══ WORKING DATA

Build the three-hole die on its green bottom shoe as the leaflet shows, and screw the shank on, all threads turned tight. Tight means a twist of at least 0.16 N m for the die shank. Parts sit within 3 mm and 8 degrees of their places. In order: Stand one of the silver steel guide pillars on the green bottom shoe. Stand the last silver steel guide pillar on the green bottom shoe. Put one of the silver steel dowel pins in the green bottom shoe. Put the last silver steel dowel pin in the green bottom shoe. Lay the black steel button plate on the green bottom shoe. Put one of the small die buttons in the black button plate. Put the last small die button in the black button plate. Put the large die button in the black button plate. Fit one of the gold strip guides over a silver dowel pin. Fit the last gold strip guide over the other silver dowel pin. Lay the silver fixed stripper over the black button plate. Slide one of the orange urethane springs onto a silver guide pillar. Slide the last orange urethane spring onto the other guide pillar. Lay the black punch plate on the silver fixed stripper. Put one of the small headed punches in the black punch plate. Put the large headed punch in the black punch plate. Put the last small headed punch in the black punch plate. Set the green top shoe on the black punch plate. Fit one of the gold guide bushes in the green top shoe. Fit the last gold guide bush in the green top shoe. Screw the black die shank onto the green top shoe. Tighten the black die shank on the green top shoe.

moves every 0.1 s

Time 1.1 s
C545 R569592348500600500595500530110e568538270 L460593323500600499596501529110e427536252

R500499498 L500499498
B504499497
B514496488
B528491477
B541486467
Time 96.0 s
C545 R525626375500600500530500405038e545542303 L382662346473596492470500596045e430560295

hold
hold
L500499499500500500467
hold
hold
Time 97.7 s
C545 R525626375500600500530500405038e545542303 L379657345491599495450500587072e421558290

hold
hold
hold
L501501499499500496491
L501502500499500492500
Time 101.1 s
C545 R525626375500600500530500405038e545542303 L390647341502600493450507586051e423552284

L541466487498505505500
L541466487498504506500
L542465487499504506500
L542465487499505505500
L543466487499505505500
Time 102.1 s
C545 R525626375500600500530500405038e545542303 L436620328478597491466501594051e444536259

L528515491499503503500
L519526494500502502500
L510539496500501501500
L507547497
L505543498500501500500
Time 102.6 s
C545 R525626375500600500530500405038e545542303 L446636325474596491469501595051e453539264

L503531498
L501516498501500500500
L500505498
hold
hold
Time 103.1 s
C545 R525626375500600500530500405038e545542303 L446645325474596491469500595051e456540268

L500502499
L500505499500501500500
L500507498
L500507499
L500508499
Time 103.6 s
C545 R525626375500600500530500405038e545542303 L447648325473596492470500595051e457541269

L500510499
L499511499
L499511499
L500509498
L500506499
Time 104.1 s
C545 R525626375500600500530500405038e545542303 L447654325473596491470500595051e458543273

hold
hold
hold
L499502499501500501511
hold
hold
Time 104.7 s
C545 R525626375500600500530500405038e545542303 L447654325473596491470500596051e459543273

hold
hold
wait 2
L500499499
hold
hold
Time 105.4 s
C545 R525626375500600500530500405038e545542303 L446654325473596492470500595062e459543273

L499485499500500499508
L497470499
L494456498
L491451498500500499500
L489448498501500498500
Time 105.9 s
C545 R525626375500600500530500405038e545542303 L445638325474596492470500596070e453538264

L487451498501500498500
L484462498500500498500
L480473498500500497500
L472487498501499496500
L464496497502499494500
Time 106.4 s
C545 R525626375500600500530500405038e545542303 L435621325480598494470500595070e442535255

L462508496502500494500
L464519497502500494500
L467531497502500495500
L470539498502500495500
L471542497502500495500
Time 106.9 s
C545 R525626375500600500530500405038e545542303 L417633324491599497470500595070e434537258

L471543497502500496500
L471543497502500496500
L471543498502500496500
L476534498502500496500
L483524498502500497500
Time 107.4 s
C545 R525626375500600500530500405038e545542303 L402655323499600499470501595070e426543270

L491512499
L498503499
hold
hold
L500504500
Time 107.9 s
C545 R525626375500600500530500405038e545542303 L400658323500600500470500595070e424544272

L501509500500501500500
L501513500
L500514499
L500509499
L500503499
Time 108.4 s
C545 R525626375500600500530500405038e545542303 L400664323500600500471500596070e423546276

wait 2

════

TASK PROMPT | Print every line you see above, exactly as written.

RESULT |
Build the three-hole die on its green bottom shoe as the leaflet shows, and screw the shank on, all threads turned tight. Tight means a twist of at least 0.16 N m for the die shank. Parts sit within 3 mm and 8 degrees of their places. In order: Stand one of the silver steel guide pillars on the green bottom shoe. Stand the last silver steel guide pillar on the green bottom shoe. Put one of the silver steel dowel pins in the green bottom shoe. Put the last silver steel dowel pin in the green bottom shoe. Lay the black steel button plate on the green bottom shoe. Put one of the small die buttons in the black button plate. Put the last small die button in the black button plate. Put the large die button in the black button plate. Fit one of the gold strip guides over a silver dowel pin. Fit the last gold strip guide over the other silver dowel pin. Lay the silver fixed stripper over the black button plate. Slide one of the orange urethane springs onto a silver guide pillar. Slide the last orange urethane spring onto the other guide pillar. Lay the black punch plate on the silver fixed stripper. Put one of the small headed punches in the black punch plate. Put the large headed punch in the black punch plate. Put the last small headed punch in the black punch plate. Set the green top shoe on the black punch plate. Fit one of the gold guide bushes in the green top shoe. Fit the last gold guide bush in the green top shoe. Screw the black die shank onto the green top shoe. Tighten the black die shank on the green top shoe.

moves every 0.1 s

Time 1.1 s
C545 R569592348500600500595500530110e568538270 L460593323500600499596501529110e427536252

R500499498 L500499498
B504499497
B514496488
B528491477
B541486467
Time 96.0 s
C545 R525626375500600500530500405038e545542303 L382662346473596492470500596045e430560295

hold
hold
L500499499500500500467
hold
hold
Time 97.7 s
C545 R525626375500600500530500405038e545542303 L379657345491599495450500587072e421558290

hold
hold
hold
L501501499499500496491
L501502500499500492500
Time 101.1 s
C545 R525626375500600500530500405038e545542303 L390647341502600493450507586051e423552284

L541466487498505505500
L541466487498504506500
L542465487499504506500
L542465487499505505500
L543466487499505505500
Time 102.1 s
C545 R525626375500600500530500405038e545542303 L436620328478597491466501594051e444536259

L528515491499503503500
L519526494500502502500
L510539496500501501500
L507547497
L505543498500501500500
Time 102.6 s
C545 R525626375500600500530500405038e545542303 L446636325474596491469501595051e453539264

L503531498
L501516498501500500500
L500505498
hold
hold
Time 103.1 s
C545 R525626375500600500530500405038e545542303 L446645325474596491469500595051e456540268

L500502499
L500505499500501500500
L500507498
L500507499
L500508499
Time 103.6 s
C545 R525626375500600500530500405038e545542303 L447648325473596492470500595051e457541269

L500510499
L499511499
L499511499
L500509498
L500506499
Time 104.1 s
C545 R525626375500600500530500405038e545542303 L447654325473596491470500595051e458543273

hold
hold
hold
L499502499501500501511
hold
hold
Time 104.7 s
C545 R525626375500600500530500405038e545542303 L447654325473596491470500596051e459543273

hold
hold
wait 2
L500499499
hold
hold
Time 105.4 s
C545 R525626375500600500530500405038e545542303 L446654325473596492470500595062e459543273

L499485499500500499508
L497470499
L494456498
L491451498500500499500
L489448498501500498500
Time 105.9 s
C545 R525626375500600500530500405038e545542303 L445638325474596492470500596070e453538264

L487451498501500498500
L484462498500500498500
L480473498500500497500
L472487498501499496500
L464496497502499494500
Time 106.4 s
C545 R525626375500600500530500405038e545542303 L435621325480598494470500595070e442535255

L462508496502500494500
L464519497502500494500
L467531497502500495500
L470539498502500495500
L471542497502500495500
Time 106.9 s
C545 R525626375500600500530500405038e545542303 L417633324491599497470500595070e434537258

L471543497502500496500
L471543497502500496500
L471543498502500496500
L476534498502500496500
L483524498502500497500
Time 107.4 s
C545 R525626375500600500530500405038e545542303 L402655323499600499470501595070e426543270

L491512499
L498503499
hold
hold
L500504500
Time 107.9 s
C545 R525626375500600500530500405038e545542303 L400658323500600500470500595070e424544272

L501509500500501500500
L501513500
L500514499
L500509499
L500503499
Time 108.4 s
C545 R525626375500600500530500405038e545542303 L400664323500600500471500596070e423546276

wait 2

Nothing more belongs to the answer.